Polycomb Repressive Complexes occupancy reveals PRC2-independent PRC1 critical role in the control of limb development

The Polycomb Repressive Complexes (PRC) are key players in the regulation of tissue-specific gene expression through their ability to epigenetically silence developmental genes. They are subdivided into two multicomponent complexes, PRC1 and PRC2, functioning through post-translational modifications of histone tails. A large body of work revealed functional interactions between PRC1 and PRC2, whereby trimethylation of lysine 27 on histone H3 (H3K27me3) by PRC2 contributes to the recruitment of canonical PRC1 (cPRC1). In parallel, a PRC2-independent binding of PRC1 has been uncovered and referred to as non-canonical PRC1 or variant PRC1 (vPRC1), in which PRC1-dependent ubiquitination of lysine 119 on histone H2A is involved in recruiting PRC2/propagating PRC2-dependent H3K27 trimethylation. While it was initially assumed that cPRC1 and vPRC1 bind distinct targets, subsequent evidence pointed to cPRC1 and vPRC1 sharing a significant subset of targets.
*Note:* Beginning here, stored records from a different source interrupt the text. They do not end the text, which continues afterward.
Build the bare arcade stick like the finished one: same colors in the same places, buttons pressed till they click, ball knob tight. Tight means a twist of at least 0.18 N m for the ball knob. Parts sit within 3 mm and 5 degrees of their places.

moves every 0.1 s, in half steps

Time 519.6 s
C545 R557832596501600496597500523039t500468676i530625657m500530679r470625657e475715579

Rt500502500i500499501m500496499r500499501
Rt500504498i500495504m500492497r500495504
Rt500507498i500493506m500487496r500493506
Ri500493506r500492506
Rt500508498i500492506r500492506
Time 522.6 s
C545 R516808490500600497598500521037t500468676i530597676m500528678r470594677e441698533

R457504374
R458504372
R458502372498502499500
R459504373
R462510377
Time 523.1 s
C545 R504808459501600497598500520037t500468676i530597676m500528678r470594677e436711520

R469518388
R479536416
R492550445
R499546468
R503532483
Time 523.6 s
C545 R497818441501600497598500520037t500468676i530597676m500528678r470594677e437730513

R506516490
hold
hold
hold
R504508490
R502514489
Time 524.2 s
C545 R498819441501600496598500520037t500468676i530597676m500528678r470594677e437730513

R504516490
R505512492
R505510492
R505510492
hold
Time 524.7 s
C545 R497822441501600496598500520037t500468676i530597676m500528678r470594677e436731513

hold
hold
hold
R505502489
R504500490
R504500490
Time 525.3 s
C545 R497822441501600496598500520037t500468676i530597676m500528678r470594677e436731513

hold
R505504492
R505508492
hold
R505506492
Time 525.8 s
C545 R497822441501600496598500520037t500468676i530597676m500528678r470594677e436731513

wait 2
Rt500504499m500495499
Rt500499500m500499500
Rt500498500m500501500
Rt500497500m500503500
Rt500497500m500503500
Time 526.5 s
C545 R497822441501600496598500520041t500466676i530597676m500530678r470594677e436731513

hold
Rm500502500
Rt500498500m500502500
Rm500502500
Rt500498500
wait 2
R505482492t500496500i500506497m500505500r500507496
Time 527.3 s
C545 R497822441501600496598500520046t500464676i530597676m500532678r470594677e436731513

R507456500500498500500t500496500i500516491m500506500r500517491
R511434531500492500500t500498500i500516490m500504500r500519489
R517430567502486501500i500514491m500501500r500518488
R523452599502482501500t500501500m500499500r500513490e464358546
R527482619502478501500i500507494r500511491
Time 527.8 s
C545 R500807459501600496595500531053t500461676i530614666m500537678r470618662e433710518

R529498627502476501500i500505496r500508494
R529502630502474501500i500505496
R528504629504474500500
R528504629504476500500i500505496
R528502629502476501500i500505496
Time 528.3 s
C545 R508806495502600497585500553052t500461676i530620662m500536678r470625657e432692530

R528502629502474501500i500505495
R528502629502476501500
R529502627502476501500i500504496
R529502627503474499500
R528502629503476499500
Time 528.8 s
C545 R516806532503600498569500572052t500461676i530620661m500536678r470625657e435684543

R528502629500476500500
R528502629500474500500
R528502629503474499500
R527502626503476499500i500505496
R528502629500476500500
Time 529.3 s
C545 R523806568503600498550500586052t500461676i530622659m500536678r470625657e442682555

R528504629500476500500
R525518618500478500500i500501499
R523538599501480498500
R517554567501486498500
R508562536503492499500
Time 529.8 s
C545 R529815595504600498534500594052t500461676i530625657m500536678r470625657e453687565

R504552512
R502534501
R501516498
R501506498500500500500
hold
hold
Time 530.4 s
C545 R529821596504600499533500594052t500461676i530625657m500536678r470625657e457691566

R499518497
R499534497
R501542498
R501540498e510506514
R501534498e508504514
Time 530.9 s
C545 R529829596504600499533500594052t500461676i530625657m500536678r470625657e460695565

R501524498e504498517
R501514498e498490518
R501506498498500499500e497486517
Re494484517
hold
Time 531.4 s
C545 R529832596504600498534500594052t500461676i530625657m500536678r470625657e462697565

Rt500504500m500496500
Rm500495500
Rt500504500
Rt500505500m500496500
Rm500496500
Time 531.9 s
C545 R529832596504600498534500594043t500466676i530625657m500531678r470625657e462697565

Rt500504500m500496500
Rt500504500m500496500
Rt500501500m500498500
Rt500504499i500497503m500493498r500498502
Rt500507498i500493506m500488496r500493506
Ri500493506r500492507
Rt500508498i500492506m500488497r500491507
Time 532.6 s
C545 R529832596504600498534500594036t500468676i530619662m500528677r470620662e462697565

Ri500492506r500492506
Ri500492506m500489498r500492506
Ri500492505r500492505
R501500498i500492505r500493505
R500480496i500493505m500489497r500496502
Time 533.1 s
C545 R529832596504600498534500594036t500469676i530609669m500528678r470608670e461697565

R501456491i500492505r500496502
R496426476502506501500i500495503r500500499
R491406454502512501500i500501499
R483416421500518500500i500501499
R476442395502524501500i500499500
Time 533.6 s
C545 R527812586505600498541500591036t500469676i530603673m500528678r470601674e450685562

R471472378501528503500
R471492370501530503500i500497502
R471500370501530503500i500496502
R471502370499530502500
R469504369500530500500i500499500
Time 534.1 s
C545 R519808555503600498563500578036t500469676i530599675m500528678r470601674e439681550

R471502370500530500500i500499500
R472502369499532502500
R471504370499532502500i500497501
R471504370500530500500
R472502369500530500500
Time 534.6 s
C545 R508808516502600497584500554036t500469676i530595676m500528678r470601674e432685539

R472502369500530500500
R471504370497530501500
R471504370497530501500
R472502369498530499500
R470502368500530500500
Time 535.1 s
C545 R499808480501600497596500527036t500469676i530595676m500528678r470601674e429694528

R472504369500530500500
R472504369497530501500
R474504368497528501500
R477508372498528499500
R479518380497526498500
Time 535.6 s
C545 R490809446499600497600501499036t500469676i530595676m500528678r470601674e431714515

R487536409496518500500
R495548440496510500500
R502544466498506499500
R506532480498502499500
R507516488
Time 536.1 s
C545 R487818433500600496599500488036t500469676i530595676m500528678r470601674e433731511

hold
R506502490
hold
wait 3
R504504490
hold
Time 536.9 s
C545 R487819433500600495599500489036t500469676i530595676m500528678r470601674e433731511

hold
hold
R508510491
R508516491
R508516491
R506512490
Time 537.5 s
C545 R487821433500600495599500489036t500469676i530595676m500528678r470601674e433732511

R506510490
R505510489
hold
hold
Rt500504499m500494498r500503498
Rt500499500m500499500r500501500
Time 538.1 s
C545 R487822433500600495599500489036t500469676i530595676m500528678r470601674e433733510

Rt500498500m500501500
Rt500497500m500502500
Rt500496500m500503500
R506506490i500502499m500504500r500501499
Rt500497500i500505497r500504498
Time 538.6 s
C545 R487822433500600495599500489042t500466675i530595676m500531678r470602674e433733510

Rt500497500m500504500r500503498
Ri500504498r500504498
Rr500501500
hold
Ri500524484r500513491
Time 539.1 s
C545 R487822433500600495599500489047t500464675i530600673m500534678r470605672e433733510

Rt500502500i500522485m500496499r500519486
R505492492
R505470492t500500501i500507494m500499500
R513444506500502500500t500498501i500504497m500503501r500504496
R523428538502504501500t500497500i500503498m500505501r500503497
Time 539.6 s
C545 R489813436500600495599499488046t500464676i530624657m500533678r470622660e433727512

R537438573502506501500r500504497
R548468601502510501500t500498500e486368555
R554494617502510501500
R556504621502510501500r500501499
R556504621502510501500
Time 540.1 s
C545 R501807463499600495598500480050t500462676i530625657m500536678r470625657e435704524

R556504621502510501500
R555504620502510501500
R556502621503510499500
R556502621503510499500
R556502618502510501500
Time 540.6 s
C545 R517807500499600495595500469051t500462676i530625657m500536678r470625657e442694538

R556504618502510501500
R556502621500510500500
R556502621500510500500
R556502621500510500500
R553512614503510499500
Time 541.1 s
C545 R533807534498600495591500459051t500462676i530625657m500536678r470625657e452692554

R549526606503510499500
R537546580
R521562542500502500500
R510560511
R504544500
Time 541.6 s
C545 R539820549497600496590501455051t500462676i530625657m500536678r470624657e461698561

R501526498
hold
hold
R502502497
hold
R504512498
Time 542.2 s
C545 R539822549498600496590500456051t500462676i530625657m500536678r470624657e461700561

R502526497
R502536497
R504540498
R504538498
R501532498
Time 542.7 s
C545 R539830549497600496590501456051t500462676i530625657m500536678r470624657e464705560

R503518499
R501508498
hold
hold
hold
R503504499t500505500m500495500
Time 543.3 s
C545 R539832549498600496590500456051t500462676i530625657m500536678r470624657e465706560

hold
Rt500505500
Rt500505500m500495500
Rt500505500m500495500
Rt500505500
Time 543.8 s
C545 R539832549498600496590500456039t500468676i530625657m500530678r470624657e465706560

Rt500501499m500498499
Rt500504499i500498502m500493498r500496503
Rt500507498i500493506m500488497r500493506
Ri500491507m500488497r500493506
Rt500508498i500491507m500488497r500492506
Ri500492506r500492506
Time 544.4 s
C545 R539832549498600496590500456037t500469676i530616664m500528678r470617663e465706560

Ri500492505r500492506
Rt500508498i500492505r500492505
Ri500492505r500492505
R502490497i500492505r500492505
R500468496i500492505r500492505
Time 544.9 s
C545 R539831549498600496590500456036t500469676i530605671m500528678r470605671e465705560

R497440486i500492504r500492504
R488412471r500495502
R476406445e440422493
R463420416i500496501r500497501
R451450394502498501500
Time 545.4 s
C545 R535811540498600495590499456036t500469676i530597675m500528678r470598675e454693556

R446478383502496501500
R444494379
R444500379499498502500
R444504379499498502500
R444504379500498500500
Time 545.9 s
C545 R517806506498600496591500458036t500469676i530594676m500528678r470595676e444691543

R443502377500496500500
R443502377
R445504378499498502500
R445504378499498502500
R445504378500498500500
How the functional interplay between PRC2, cPRC1 and vPRC1 contributes to gene regulation remains partially understood. Here, we show that, in the developing limb, PRC2 inactivation barely affects PRC1 occupancy, as the majority of PRC2-bound loci are bound by vPRC1 (RYBP-PRC1), both in wild type and PRC2 mutant limbs. Consistent with this, we found that loci bound by CBX2, a PRC1 subunit involved in the recognition of H3K27me3 and thereby recruitment of cPRC1, are, for the vast majority, also bound by vPRC1. Intriguingly, analysis of PRC2 mutant limbs revealed that while a large part of CBX2 occupancy is lost in absence of PRC2 function, as expected from the absence of H3K27me3, there is a significant number of genes retaining CBX2 occupancy as well as a few genes with apparent gain of CBX2 binding. Importantly, among these genes, 56 of them correspond to developmental genes known for playing a key role in limb morphogenesis. Based on the importance of vPRC1 in gene silencing, our findings emphasize the primary role of PRC2-independent PCR1 function in regulating developmental genes and questions the role of PRC2/cPRC1 in controlling developmental programs.